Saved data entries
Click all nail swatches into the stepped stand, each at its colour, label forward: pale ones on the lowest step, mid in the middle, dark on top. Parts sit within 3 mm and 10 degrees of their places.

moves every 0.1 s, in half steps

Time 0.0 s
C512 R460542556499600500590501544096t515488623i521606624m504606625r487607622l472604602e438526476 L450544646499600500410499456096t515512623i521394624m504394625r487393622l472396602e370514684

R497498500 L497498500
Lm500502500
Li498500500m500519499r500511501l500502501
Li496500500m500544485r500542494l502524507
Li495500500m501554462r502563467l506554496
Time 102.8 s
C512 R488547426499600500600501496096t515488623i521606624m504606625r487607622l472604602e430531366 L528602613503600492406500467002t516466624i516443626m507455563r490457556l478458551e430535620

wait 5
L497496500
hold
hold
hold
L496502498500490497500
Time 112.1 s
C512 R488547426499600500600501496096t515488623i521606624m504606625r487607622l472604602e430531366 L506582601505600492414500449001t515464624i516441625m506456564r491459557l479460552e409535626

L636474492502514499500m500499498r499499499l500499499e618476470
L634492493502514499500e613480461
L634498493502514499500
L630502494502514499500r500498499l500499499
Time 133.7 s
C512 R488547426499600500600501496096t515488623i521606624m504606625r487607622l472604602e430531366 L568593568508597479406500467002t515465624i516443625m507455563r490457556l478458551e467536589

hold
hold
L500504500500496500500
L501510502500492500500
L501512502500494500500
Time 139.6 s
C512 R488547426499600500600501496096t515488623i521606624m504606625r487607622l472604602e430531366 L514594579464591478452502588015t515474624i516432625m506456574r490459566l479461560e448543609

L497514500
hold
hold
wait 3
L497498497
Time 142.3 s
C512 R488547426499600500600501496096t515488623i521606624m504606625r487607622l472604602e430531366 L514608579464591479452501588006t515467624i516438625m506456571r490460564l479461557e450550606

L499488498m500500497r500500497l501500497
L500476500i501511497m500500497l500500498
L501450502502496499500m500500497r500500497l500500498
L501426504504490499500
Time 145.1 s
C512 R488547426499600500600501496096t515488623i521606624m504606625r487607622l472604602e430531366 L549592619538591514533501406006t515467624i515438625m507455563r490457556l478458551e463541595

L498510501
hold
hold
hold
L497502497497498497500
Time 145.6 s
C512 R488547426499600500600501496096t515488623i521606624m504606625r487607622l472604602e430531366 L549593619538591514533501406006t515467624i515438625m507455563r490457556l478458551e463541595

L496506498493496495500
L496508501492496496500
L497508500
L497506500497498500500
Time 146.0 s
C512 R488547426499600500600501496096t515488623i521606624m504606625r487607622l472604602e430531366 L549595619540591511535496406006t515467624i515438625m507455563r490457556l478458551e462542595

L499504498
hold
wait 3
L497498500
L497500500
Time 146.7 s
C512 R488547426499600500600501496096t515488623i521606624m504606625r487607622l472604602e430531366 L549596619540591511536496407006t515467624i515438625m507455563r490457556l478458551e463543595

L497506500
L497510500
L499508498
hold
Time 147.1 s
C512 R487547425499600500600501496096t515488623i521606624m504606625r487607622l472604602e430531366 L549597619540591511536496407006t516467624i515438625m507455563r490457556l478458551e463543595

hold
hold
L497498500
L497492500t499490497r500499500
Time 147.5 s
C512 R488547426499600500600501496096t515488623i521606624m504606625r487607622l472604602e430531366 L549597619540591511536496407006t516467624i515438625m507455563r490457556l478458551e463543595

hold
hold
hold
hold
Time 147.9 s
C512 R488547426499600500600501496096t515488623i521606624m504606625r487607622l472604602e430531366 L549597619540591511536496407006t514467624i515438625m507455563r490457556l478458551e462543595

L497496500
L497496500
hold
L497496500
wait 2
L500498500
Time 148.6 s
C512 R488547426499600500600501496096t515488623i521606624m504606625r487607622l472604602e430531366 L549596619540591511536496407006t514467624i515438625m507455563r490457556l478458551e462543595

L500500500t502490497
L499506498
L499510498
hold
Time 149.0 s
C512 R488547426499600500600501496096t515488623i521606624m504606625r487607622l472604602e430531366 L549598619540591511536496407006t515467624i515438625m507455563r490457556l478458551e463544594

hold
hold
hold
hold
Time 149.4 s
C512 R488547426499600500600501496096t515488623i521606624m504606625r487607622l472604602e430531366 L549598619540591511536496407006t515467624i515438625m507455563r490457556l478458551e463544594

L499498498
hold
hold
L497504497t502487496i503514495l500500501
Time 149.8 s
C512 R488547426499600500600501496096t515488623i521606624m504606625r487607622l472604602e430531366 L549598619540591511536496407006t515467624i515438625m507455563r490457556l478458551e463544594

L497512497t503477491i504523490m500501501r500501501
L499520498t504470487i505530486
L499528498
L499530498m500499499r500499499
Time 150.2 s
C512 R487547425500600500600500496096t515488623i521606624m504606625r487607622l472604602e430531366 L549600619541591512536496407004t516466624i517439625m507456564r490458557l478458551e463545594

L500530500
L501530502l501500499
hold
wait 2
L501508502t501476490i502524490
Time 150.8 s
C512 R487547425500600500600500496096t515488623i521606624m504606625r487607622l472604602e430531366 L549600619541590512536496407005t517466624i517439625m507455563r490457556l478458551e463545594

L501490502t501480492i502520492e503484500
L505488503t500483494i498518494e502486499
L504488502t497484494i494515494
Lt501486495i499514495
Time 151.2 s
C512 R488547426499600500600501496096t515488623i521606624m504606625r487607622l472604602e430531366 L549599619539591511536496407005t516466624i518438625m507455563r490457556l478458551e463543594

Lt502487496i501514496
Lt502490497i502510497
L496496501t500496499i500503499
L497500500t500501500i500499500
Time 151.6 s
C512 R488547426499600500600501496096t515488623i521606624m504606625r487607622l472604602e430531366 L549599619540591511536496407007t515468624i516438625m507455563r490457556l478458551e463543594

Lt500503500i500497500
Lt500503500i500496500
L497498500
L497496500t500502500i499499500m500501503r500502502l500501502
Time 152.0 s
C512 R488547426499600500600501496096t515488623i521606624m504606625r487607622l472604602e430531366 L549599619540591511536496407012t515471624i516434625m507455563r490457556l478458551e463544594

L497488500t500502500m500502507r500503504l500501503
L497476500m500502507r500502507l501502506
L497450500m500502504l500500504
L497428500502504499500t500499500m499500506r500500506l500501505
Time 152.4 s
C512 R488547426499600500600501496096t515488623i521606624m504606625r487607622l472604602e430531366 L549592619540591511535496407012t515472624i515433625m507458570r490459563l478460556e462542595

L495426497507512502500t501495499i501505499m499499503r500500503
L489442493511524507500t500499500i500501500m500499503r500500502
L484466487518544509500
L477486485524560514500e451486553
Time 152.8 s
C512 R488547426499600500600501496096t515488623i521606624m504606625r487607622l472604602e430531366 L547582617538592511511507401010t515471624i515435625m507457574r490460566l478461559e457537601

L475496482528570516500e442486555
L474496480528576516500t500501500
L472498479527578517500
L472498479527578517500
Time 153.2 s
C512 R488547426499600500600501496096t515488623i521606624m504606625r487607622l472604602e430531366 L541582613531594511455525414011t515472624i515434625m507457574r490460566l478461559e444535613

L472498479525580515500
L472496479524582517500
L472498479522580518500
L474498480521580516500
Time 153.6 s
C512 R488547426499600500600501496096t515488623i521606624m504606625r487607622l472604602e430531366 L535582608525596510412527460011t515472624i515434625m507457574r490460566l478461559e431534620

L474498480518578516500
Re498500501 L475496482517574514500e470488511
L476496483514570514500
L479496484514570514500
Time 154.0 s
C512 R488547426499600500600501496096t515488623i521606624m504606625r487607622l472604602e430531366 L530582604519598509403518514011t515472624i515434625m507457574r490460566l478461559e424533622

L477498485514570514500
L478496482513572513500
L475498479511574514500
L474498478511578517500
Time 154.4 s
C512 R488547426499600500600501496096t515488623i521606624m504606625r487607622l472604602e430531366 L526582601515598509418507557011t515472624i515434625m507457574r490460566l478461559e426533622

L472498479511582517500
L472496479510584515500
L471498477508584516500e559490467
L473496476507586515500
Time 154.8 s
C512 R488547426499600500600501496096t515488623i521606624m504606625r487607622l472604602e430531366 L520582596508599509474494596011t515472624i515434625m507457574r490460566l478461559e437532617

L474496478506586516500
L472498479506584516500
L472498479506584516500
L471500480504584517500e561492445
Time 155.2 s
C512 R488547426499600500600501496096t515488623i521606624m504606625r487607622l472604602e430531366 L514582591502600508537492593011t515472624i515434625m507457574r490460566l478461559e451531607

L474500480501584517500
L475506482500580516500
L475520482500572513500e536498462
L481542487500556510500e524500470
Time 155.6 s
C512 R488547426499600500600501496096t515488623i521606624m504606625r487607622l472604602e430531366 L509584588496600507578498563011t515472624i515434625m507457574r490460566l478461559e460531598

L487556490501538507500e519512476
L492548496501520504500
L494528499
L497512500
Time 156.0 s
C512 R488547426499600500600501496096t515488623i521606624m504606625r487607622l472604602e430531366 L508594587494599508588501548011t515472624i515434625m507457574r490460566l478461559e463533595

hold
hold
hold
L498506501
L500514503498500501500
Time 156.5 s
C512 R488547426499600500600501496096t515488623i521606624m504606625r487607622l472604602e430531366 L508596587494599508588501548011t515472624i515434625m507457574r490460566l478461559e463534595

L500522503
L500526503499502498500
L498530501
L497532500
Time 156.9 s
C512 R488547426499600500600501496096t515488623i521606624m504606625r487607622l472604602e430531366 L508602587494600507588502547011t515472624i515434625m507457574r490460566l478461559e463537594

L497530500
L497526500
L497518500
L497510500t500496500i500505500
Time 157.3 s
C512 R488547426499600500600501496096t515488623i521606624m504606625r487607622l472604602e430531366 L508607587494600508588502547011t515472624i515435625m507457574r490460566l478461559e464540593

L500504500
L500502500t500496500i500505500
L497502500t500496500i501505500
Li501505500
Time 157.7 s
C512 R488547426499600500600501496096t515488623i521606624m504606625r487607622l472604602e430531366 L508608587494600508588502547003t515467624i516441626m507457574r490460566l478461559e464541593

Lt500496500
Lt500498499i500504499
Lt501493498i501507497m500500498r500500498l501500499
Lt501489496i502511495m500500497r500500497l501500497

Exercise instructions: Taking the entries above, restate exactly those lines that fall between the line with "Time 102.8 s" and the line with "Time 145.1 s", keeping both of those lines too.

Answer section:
Time 102.8 s
C512 R488547426499600500600501496096t515488623i521606624m504606625r487607622l472604602e430531366 L528602613503600492406500467002t516466624i516443626m507455563r490457556l478458551e430535620

wait 5
L497496500
hold
hold
hold
L496502498500490497500
Time 112.1 s
C512 R488547426499600500600501496096t515488623i521606624m504606625r487607622l472604602e430531366 L506582601505600492414500449001t515464624i516441625m506456564r491459557l479460552e409535626

L636474492502514499500m500499498r499499499l500499499e618476470
L634492493502514499500e613480461
L634498493502514499500
L630502494502514499500r500498499l500499499
Time 133.7 s
C512 R488547426499600500600501496096t515488623i521606624m504606625r487607622l472604602e430531366 L568593568508597479406500467002t515465624i516443625m507455563r490457556l478458551e467536589

hold
hold
L500504500500496500500
L501510502500492500500
L501512502500494500500
Time 139.6 s
C512 R488547426499600500600501496096t515488623i521606624m504606625r487607622l472604602e430531366 L514594579464591478452502588015t515474624i516432625m506456574r490459566l479461560e448543609

L497514500
hold
hold
wait 3
L497498497
Time 142.3 s
C512 R488547426499600500600501496096t515488623i521606624m504606625r487607622l472604602e430531366 L514608579464591479452501588006t515467624i516438625m506456571r490460564l479461557e450550606

L499488498m500500497r500500497l501500497
L500476500i501511497m500500497l500500498
L501450502502496499500m500500497r500500497l500500498
L501426504504490499500
Time 145.1 s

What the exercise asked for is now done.